**Tom’s Tutorials For Excel: Fuzzy Matching With Partial Strings For Sum or Average**

When you have a mish-mash of alphanumeric strings in a list, here’s how you can sum or average their corresponding numbers based on a partial string criterion.

The picture shows two examples with the criterion in cell B4.

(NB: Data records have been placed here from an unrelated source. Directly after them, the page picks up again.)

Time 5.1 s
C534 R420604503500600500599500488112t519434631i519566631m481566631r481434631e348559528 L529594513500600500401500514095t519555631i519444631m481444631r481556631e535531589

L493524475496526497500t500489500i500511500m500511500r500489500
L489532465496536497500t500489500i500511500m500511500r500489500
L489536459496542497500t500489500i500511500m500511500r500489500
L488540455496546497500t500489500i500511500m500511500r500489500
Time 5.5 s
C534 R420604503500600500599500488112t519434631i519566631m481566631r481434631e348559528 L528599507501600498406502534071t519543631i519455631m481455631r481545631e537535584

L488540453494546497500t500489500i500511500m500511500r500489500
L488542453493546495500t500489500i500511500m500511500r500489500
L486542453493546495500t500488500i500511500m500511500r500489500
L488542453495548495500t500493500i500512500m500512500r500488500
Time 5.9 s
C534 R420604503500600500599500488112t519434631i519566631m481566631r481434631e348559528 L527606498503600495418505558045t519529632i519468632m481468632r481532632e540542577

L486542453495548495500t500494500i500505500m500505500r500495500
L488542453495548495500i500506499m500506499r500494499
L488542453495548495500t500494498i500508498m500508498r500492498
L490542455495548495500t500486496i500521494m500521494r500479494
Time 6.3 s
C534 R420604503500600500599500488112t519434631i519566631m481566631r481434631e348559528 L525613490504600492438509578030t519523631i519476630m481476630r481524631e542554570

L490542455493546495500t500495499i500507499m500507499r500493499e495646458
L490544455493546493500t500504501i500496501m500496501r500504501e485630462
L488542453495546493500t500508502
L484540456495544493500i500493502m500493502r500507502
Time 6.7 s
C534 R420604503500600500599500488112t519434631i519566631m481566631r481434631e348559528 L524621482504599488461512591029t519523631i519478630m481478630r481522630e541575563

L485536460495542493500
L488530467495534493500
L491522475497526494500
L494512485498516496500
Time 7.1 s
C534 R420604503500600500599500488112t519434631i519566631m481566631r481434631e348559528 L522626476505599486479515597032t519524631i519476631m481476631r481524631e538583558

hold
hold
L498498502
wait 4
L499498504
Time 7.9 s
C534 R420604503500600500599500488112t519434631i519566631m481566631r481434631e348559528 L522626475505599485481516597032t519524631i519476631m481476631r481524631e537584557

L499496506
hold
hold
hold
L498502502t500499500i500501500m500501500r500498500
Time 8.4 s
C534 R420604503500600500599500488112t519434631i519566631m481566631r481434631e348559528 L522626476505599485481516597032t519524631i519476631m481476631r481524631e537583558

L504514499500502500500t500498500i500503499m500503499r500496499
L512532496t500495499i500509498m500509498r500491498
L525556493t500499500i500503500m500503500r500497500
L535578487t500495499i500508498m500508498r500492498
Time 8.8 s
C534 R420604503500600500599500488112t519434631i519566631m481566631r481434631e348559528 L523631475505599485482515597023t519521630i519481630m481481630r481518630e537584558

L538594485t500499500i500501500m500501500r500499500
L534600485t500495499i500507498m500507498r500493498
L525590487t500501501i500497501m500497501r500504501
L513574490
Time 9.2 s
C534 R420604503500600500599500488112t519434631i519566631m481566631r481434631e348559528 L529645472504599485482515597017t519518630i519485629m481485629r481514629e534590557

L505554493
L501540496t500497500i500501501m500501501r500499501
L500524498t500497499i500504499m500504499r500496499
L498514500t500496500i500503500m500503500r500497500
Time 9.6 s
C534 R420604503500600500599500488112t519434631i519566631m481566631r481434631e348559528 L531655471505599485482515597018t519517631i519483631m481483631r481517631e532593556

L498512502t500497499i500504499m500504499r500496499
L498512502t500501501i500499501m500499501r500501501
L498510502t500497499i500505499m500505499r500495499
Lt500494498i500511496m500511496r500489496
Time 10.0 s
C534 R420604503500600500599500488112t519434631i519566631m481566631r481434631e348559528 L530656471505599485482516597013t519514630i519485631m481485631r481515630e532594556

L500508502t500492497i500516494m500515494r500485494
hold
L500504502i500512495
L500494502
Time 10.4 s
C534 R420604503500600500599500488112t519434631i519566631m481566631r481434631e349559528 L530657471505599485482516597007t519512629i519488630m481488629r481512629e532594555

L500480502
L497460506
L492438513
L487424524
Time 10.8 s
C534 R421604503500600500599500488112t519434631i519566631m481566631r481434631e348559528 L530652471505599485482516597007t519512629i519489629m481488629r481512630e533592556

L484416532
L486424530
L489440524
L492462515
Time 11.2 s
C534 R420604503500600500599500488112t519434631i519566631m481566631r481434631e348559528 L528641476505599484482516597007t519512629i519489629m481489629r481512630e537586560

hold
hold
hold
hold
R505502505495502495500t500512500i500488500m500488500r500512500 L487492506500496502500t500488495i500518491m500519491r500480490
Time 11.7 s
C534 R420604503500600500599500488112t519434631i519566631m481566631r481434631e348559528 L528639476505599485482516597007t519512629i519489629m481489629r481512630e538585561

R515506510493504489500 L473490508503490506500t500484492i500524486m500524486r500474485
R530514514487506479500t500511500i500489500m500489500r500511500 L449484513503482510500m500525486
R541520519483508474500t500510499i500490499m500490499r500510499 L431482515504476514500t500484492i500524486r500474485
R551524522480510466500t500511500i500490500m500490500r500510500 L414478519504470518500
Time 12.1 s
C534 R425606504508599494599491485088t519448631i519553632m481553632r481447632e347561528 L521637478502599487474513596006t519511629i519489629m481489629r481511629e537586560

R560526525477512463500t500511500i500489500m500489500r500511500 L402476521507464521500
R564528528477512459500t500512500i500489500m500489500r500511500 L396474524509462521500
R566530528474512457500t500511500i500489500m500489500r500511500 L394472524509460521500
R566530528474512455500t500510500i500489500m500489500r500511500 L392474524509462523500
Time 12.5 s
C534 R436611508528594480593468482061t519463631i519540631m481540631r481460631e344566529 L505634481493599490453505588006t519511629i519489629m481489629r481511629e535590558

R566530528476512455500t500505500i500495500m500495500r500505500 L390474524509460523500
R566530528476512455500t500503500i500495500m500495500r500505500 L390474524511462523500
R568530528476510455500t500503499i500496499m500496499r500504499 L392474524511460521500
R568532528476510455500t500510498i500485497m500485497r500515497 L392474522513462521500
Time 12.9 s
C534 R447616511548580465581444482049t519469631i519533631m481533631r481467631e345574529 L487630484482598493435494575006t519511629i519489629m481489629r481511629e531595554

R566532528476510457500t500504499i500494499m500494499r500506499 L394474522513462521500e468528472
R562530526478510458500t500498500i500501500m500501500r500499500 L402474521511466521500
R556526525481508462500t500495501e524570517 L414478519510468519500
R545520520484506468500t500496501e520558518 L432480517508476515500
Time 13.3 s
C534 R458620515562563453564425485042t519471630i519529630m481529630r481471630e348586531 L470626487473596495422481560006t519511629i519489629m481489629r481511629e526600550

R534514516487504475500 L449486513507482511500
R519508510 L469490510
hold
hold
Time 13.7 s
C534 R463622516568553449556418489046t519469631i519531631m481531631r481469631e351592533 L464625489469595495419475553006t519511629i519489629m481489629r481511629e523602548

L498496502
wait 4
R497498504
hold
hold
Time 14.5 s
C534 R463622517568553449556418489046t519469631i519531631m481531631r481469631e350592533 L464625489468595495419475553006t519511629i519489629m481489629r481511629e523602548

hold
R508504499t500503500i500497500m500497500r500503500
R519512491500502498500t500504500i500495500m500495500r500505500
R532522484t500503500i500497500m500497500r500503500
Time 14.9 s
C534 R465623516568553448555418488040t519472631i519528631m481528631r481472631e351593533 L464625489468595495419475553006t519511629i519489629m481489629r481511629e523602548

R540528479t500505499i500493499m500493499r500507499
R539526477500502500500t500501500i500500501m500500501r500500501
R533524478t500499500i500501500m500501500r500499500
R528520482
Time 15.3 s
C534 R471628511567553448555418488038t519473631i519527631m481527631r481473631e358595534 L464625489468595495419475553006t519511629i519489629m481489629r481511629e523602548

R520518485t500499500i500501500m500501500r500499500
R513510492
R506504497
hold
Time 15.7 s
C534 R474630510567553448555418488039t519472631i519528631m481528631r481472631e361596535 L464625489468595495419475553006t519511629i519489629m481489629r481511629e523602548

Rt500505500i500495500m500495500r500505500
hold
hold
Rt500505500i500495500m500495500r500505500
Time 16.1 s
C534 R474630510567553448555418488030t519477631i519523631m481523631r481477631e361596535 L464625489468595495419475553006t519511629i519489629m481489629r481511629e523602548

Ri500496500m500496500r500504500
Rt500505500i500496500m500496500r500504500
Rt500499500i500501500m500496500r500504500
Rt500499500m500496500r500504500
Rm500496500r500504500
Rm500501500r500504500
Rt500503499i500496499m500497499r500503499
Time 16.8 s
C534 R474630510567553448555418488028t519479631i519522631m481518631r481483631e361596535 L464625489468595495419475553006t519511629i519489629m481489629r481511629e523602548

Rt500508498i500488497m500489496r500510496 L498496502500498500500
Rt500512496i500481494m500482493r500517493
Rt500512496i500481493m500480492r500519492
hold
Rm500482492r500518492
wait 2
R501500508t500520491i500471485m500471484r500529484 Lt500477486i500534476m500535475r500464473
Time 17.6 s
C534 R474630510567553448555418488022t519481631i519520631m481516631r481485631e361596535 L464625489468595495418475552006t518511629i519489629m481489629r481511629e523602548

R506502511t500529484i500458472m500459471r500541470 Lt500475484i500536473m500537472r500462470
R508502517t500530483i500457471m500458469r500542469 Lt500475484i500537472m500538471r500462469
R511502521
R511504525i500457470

The example on the left evaluates each item in column B for the presence of “354” and sums for column C. The cells that match are B13, B16, and B19, so their corresponding numbers in cells C13, C16, and C19 sum to 168 in blue-colored cell C4, with array formula

`=SUM(IF(ISNUMBER(FIND(B4,B7:B19,1)),C7:C19))`

.

The example on the right evaluates each item in column B for the presence of case insensitive “ATLAS” and averages for column C. The cells that match are B7, B8, B14, B15, and B19, with numbers in C7, C8, C14, C15, C19 averaged in pink-colored cell C4, by array formula

`=AVERAGE(IF(ISNUMBER(FIND(B4,B7:B19,1)),C7:C19))`

.

Recall, array formulas are applied to a cell by simultaneously pressing the Ctrl+Shift+Enter keys, not just Enter. The curly braces are not typed in by you; Excel places them automatically when the array formula is properly installed.

Hi Tom,

For fun, I tried to modify the formula so that the partial string value of 354 can be separated with other text and/or numbers. It seems to be possible but it’s a long formula! I’ll test it and share tomorrow.

Cheers,

Kevin Lehrbass

https://www.youtube.com/user/MySpreadsheetLab

Hi guys,

Is the challenge still open? Didn’t sound as hard to me – solved for SUM & AVERAGE by using 4 & 5 functions respectively: either below 70 chars, and both array entered.

Regards,

Zoran

—

Way to contact me: https://goo.gl/O2cSY8

Dear Sir,

Why did you not use wildcard here ?

Regards,

Vikas.

What wildcard would help? You need to evaluate for the presence of a specific string (in a larger string) such as in the criteria cell B4. If I am looking for “XYZ” and in the string, there exists KJSHXYZLRGY, and I used the “?” wildcard to find ?XYZ? then my returned result would be HXYZL. That can be bypassed with just the specific presence of XYZ using the FIND method for an exact match of that (in this example) 3-character string inside a larger string.

If I’m not mistaken, the asterick wild card would work (as long as cells are text):

SUMIF(B7:B19,”*354*”,C7:C19) OR “*ATLAS*”

AVERAGEIF can be used for averages.

Hi Dan, thanks. Also I see I missed a previous, similar comment from Vikas, and yes, you are right.

I can’t remember exactly, so I need to go back to my notes from when I wrote this post, but something back then struck me about running into unreliable results with wildcards as opposed to FIND. I’ll go back and see, with an example to show (if it turns out to be the case), a scenario I seem to recall coming across that fails with wildcards. In the meantime I wanted to reply and thank you (and Vikas belatedly) for your comments, much appreciated.